In July 2016, then-President Barack Obama claimed during the memorial for five Dallas police officers killed by a Black Lives Matter–inspired assassin that black parents were right to fear that their child could be killed by a police officer whenever he “walks out the door.”
South Bend mayor and failed Democratic presidential candidate Pete Buttigieg has said that police shootings of black men won’t be solved “until we move policing out from the shadow of systemic racism.”
Failed Democratic presidential and senate candidate Beto O’Rourke claims that the police shoot blacks “solely based on the color of their skin.”
A July 2019 study published in the Proceedings of the National Academy of Sciences "demolishes the Democratic narrative regarding race and police shootings, which holds that white officers are engaged in an epidemic of racially biased shootings of black men," Heather Mac Donald, author of the bestseller "The Diversity Delusion: How Race and Gender Pandering Corrupt the University and Undermine Our Culture", noted in a July 31, 2019 analysis for National Review.
"It turns out that white officers are no more likely than black or Hispanic officers to shoot black civilians. It is a racial group’s rate of violent crime that determines police shootings, not the race of the officer. The more frequently officers encounter violent suspects from any given racial group, the greater the chance that members of that racial group will be shot by a police officer. In fact, if there is a bias in police shootings after crime rates are taken into account, it is against white civilians," the study found.
The authors, faculty at Michigan State University and the University of Maryland at College Park, created a database of 917 officer-involved fatal shootings in 2015 from more than 650 police departments. Fifty-five percent of the victims were white, 27 percent were black, and 19 percent were Hispanic. Between 90 and 95 percent of the civilians shot by officers in 2015 were attacking police or other citizens; 90 percent were armed with a weapon. "So-called threat-misperception shootings, in which an officer shoots an unarmed civilian after mistaking a cellphone, say, for a gun, were rare," Mac Donald noted.
"Earlier studies have also disproven the idea that white officers are biased in shooting black citizens. The Black Lives Matter narrative has been impervious to the truth, however. Police departments are under enormous political pressure to hire based on race, despite existing efforts to recruit minorities, on the theory that doing so will decrease police shootings of minorities," Mac Donald wrote.
"The persistent belief that we are living through an epidemic of racially biased police shootings is a creation of selective reporting," Mac Donald added.
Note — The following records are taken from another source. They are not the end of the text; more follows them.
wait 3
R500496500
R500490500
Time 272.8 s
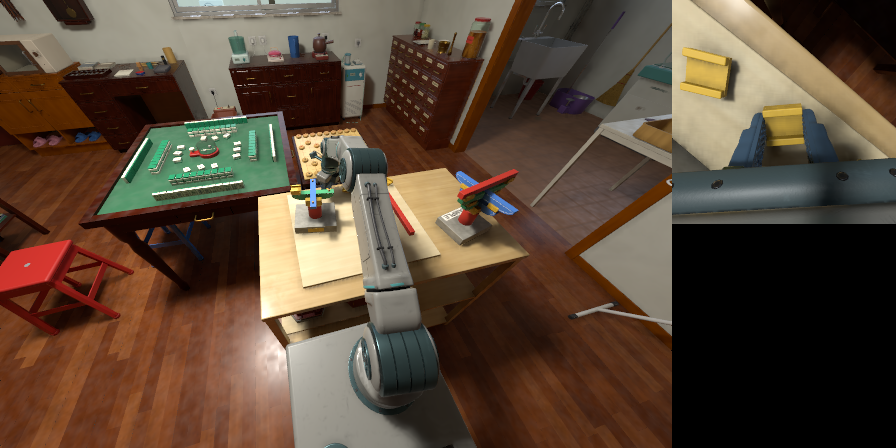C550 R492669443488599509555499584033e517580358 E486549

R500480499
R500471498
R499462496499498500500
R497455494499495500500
In 2015, the year the PNAS study addressed, the white victims of fatal police shootings included a 50-year-old suspect in a domestic assault in Tuscaloosa, Alabama who ran at the officer with a spoon; a 28-year-old driver in Des Moines, Iowa, who exited his car and walked quickly toward an officer after a car chase; and a 21-year-old suspect in a grocery-store robbery in Akron, Ohio, who had escaped on a bike and who did not remove his hand from his waistband when ordered to do so.
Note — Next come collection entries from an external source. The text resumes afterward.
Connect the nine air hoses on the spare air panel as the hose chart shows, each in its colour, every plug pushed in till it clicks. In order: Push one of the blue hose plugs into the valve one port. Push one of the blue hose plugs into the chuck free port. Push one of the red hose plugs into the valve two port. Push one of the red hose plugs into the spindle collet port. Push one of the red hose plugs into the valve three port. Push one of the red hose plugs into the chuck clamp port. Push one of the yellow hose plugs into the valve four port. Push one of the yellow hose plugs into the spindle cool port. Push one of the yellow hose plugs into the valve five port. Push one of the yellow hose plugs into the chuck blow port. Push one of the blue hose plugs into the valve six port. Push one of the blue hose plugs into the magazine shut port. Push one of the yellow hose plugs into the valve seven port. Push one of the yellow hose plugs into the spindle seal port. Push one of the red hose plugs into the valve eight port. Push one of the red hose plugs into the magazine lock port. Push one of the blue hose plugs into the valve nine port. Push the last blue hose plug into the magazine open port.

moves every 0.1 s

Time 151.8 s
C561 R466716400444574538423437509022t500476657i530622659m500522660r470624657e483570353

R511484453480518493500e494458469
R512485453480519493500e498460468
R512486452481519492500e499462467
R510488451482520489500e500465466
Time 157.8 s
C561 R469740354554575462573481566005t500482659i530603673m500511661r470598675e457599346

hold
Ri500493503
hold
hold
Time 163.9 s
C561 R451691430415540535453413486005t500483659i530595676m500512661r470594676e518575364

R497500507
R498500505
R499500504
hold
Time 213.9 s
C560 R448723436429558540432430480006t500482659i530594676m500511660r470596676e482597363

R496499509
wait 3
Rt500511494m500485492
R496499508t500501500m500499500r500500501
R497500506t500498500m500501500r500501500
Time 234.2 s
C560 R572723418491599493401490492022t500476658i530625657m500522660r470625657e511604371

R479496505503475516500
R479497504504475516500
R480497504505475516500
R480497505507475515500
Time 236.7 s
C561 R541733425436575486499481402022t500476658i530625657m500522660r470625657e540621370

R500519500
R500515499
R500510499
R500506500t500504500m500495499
"Had any of these victims been black, the media and activists would probably have jumped on their stories and added their names to the roster of victims of police racism. Instead, because they are white, they are unknown," Mac Donald noted.
"The anti-cop narrative deflects attention away from solving the real criminal-justice problem, which is high rates of black-on-black victimization. Blacks die of homicide at eight times the rate of non-Hispanic whites, overwhelmingly killed not by cops, not by whites, but by other blacks. The Democratic candidates should get their facts straight and address that issue. Until they do, their talk of racial justice will ring hollow," Mac Donald concluded.
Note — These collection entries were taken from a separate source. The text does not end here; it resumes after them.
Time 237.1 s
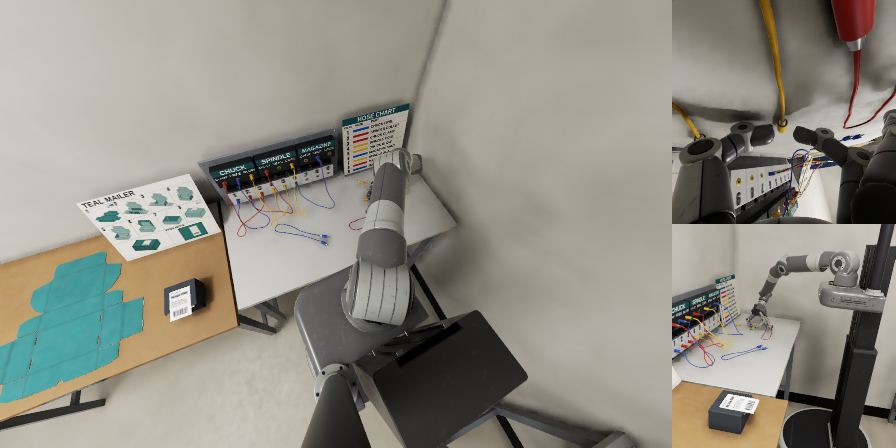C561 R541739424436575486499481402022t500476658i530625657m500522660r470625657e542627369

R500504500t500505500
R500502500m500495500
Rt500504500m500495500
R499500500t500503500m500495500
Fox News host Tucker Carlson noted on June 4:
Since 2015, The Washington Post has maintained a comprehensive database of fatal police shootings in this country. Last year, The Post logged a total of 1,004 killings. Of the 802 shootings in which the race of the police officer and the suspect was noted, 371 of those killed were white, 236 were black. The vast majority of those killed were not, in fact, unarmed; the vast majority were armed.Carlson's full monologue can be viewed here
And African-American suspects were significantly more likely to have a deadly weapon than white suspects, yet more white suspects were killed. Overall, there were a total of precisely 10 cases in the United States last year, according to The Washington Post, in which unarmed African-Americans were fatally shot by the police. There were nine men and one woman.